Bilimkurgu hikâye yazarı John W. Campbell Jr, 1938'de "Who Goes There?" adlı bir öykü yayınlıyor. 1951'de Howard Hawks ve Christian Nyby yönetmenliğinde The Thing From Another World adıyla hikâye sinemaya uyarlanıyor. Sıkça soğuk savaş üst anlatısıyla koşut okunan film, aynı zamanda bilimkurgu alt türüyle canavar filmlerini de bir araya getiriyor. 1982'de, artık başka bir dünyadan gelen o 'şey'i John Carpenter'la özdeşleştirecek Şey (The Thing) türün tarihinde yerini alıyor. Sene 2011 olduğunda, yani bir otuz yılın daha ardından, Carpenter'ın filminin kutuplarda başladığı o gizemli noktayı aydınlatan, hem bir ön film hem de orijinaline büyük benzerliği nedeniyle bir uyarlama sayılabilecek yeni Şey sinemalarda.
Aynı öyküden uyarlanan çizgi roman ve radyo oyunlarını bir kenara koysak da, Şey örneğinin Hollywood'un filmleri nasıl âdeta franchise sistemiyle seyirciye pazarladığı bu manzaradan açıkça görülebilir. Devam filmleri ve yeniden çevirimler öyle bir raddeye geldi ki, yeni fikir geliştirmenin önünün tıkanmasının yanı sıra artık bu tekrarlarla kendini yeniden üreten endüstri, neredeyse kendi metalarından bir tekrar-külliyatı oluşturmaya başladı. Bu da kendi içinde sürekli referansları dönen ve pek çok tüketim ürünüyle desteklenen yeni pazarlar anlamına geliyor.

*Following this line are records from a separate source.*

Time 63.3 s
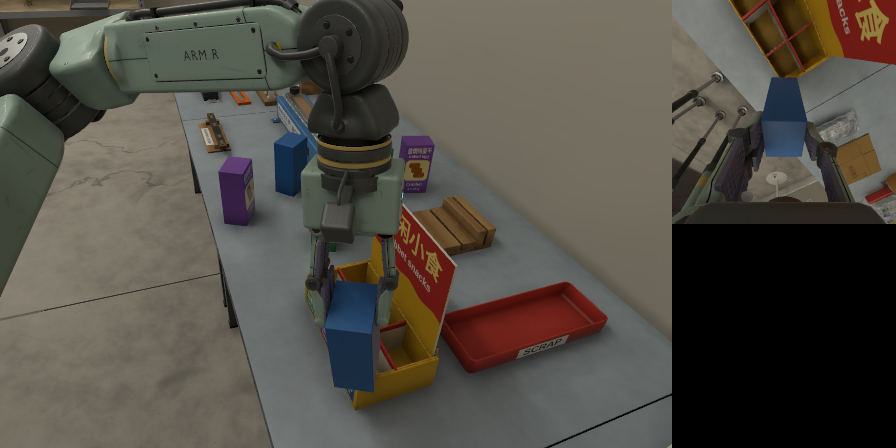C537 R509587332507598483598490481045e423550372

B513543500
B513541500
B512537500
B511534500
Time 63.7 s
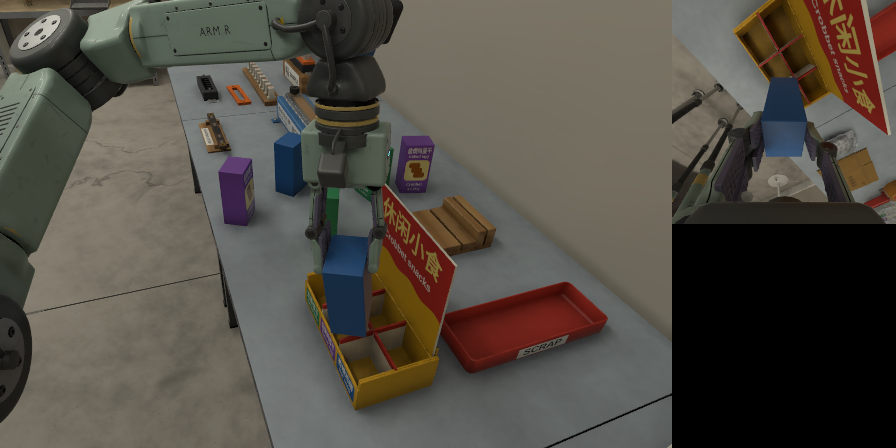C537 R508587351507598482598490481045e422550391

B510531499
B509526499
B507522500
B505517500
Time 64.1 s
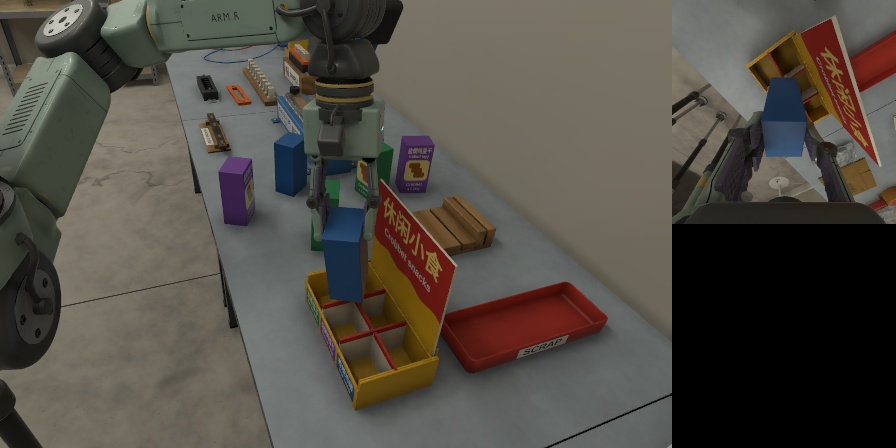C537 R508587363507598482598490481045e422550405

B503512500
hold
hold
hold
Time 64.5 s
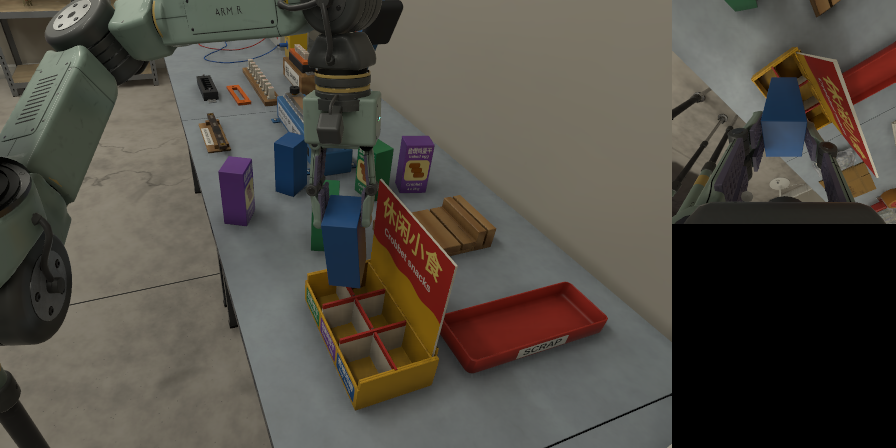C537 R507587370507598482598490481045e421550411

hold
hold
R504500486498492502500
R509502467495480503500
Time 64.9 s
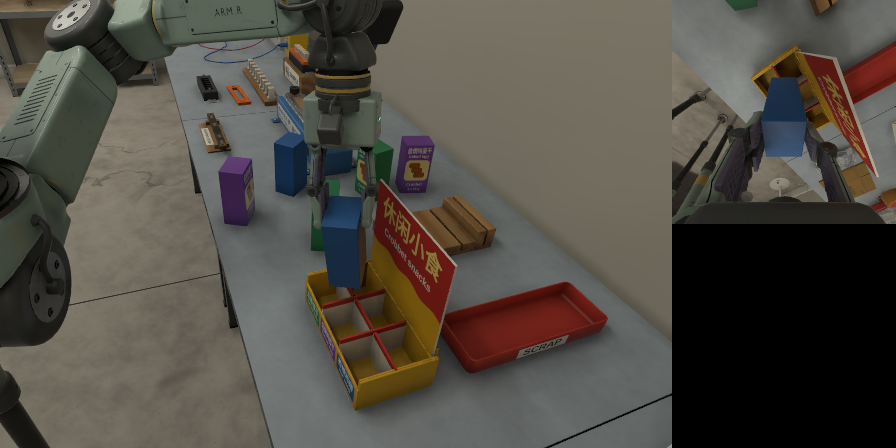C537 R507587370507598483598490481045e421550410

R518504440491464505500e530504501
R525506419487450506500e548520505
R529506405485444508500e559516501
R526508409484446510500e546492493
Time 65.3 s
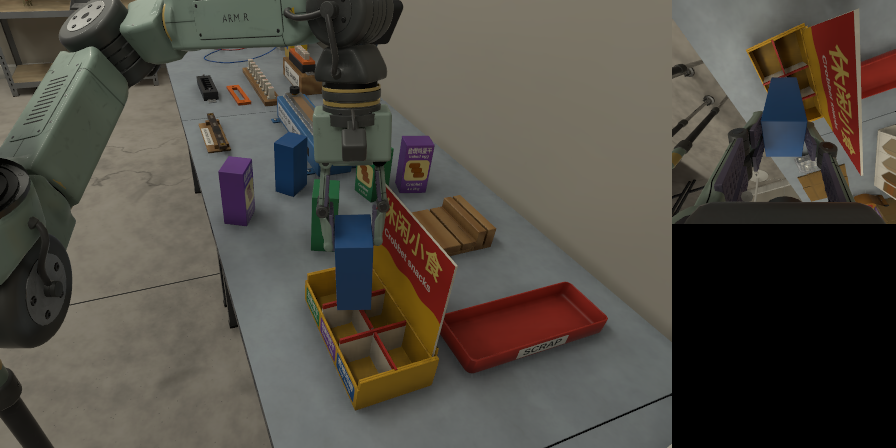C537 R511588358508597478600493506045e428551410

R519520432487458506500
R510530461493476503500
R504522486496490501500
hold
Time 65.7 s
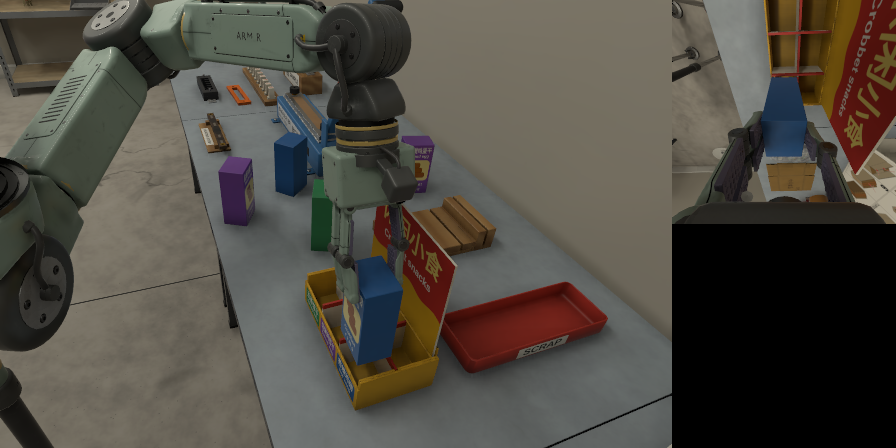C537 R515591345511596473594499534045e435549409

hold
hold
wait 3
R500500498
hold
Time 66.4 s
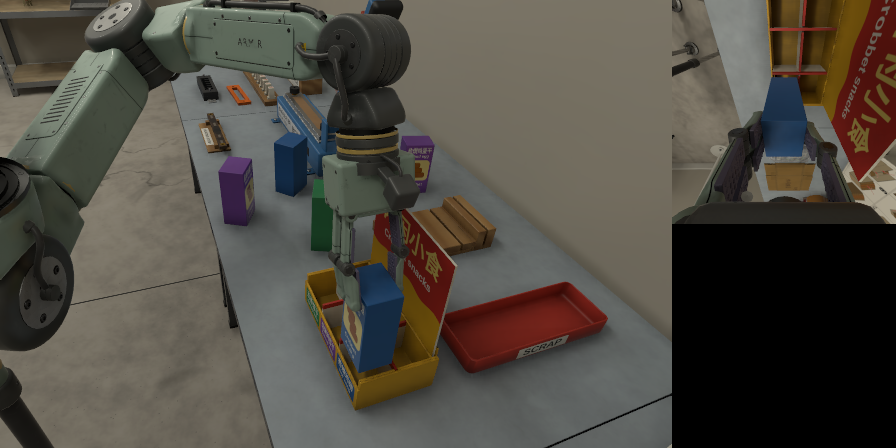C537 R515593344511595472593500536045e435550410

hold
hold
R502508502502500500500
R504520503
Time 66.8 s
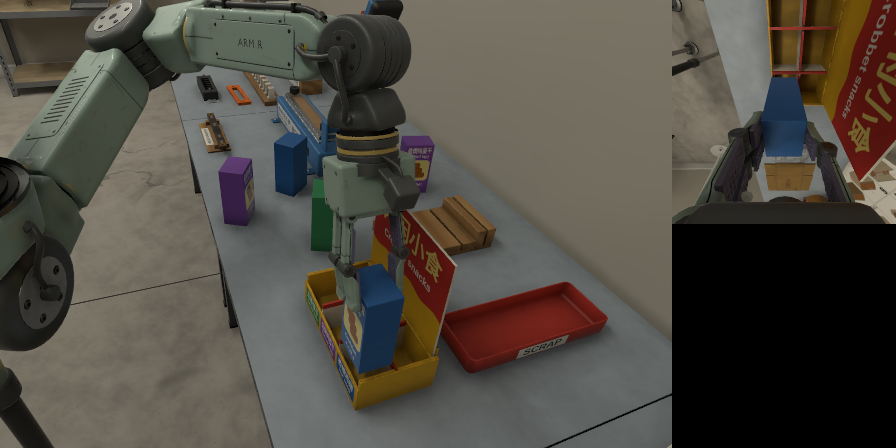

Filme gelirsek, kısaca Alien-vari bir şekilde esrarengiz yaratıkla bir ekibin kutuplarda bir araştırma bölgesinde kıstırılışını anlatıyor diyebiliriz. Norveçli ve Amerikalı bilim insanları ve teknisyenlerden oluşan, birbiriyle de pek iyi geçinemeyen grubun keşfettiği yüz bin yıllık yaşam kalıntısı ve uzay gemisi, kısa sürede bilimsel bir büyülenmeden bol deformasyonlu bir katliama dönüşüyor. Şey'in Carpenter'ın elinde güçlü bir paranoya ve gizeme dönüşen, hücre taklit etme yeteneği, burada o kadar üzerinden oynanılmasa da ekip içerisinde kimin ne olduğunun bilinememesi üzerine bir içeriden parçalanmayı da beraberinde getiriyor. Sonrası zaten şeyle insan arası dönüşümler, lav silahları ve el bombalarıyla dolu bir kedi fare oyunu.
Filmin, 1982 versiyonu gibi iz bırakıcı bir yanı olmamasının yanında, bilimkurgu veya canavar filmlerine hatta Şey'e ayrıca ilgisi olanlar dışında pek merak uyandırmayacağını da söyleyebiliriz. Kaçınılmaz olarak Carpenter'ın filmiyle karşılaştırdığımızda ise, pek çok noktada titizce ve sadakatle aslıyla ilişki kuran, olayların öncesini anlatsa da başka bir ekibin arasında benzer şeylerin yaşanmasından dolayı neredeyse bir yeniden çevirim hissi taşıyor. Carpenter'da sürekli olarak yaratığın kimin bedeninde olduğunun bilinmemesi üzerinden yaratılan paranoya duygusu, karakterlerin bu aksiyon içinde gelişmesi ve Şey'in uzunca bir süre gizemini koruması söz konusuydu. Matthijs van Heijningen Jr. ise düşük tempolu daha uzunca bir giriş, yaratığın deşifresi ve daha görkemli bir aksiyon sunuyor. Geçen yıllarla beraber ağır makyaj ve plastik aracılığıyla yapılan efektler yerini gelişmiş dijital efektlere bırakıyor. Satrançta yenildiği bilgisayarını viskisiyle bozan, karizmatik ve mizahi kahraman Kurt Russel'ın halefiyse kendini ezdirmeyen, diğer herkesten daha zeki, başarılı ve korkusuz kadın rolüyle Mary Elizabeth Winstead. O ve en yakınındaki birkaç kişi dışındaki karakterlerin birbirinden ayrılan belirgin özellikleri kurulmadığından, art arda ölen birkaç sakallı Norveçli görülüyor sadece. On civarı kişinin böyle bir filmde karakter gelişimini beklemiyoruz elbette fakat Carpenter'a duyulan detaylı minnet senaryoda mevcut değil.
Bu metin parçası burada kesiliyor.